If you need anything else, please let me know.
> SMC feature version: 0, program: 0, firmware version: 0x00041e2a (4.30.42)
Thanks. I'll share this with the right folks.
I want to set expectations on the path forward because it's not a short path. AMD may try to reproduce this on reference hardware. If the team can't reproduce it, the only ones that could fix it are Lenovo.
If the team can repro and comes up with a fix it would need to be provided to OEMs like Lenovo. OEMs would need to do their own testing with it and eventually could roll it out.
---
If any other users with Ryzen 3000 encounter this as well, please provide the same details Neil provided:
1) Add a dmesg confirming the failure.
2) Provide amdgpu_firmware_info from your failing system.

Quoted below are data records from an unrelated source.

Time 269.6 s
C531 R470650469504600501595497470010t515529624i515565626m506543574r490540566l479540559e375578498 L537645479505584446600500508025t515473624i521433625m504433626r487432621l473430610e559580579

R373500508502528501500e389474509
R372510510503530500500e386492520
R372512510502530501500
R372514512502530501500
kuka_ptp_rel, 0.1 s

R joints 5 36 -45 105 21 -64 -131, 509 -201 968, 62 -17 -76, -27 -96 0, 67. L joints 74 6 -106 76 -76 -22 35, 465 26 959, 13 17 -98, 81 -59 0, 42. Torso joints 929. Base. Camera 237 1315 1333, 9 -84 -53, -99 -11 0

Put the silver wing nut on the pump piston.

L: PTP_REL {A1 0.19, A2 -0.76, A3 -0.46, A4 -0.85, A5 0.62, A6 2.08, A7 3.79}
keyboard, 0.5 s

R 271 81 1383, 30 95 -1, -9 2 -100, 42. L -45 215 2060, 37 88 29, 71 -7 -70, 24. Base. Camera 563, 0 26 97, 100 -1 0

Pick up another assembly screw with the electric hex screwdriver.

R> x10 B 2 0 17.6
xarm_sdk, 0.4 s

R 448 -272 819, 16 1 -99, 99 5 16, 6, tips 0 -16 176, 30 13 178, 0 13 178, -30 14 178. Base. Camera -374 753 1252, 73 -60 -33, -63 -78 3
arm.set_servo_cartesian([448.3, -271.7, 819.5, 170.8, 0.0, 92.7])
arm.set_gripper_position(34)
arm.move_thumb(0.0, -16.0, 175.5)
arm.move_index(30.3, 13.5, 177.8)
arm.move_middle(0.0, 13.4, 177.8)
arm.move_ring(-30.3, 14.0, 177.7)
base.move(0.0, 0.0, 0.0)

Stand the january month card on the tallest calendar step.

I'm running on a Lenovo T495 with an AMD Ryzen 7 3700U, here is my amdgpu_firmware_info, I just upgraded my kernel and reboot and noticed this issue, just now. Created attachment 301798 [details]
amdgpu_firmware_info_ryzen7-3700U
Ryzen 7 3700U Zen+, VBIOS version: 113-PICASSO-114
Created attachment 301799 [details]
dmesg_ryzen_7_3700U_T495
dmesg logs from boot till USB device being connected, I have a USB-C Thinkpad Dock that also gets connected at startup with 1 external screen and few USB devices connected to it.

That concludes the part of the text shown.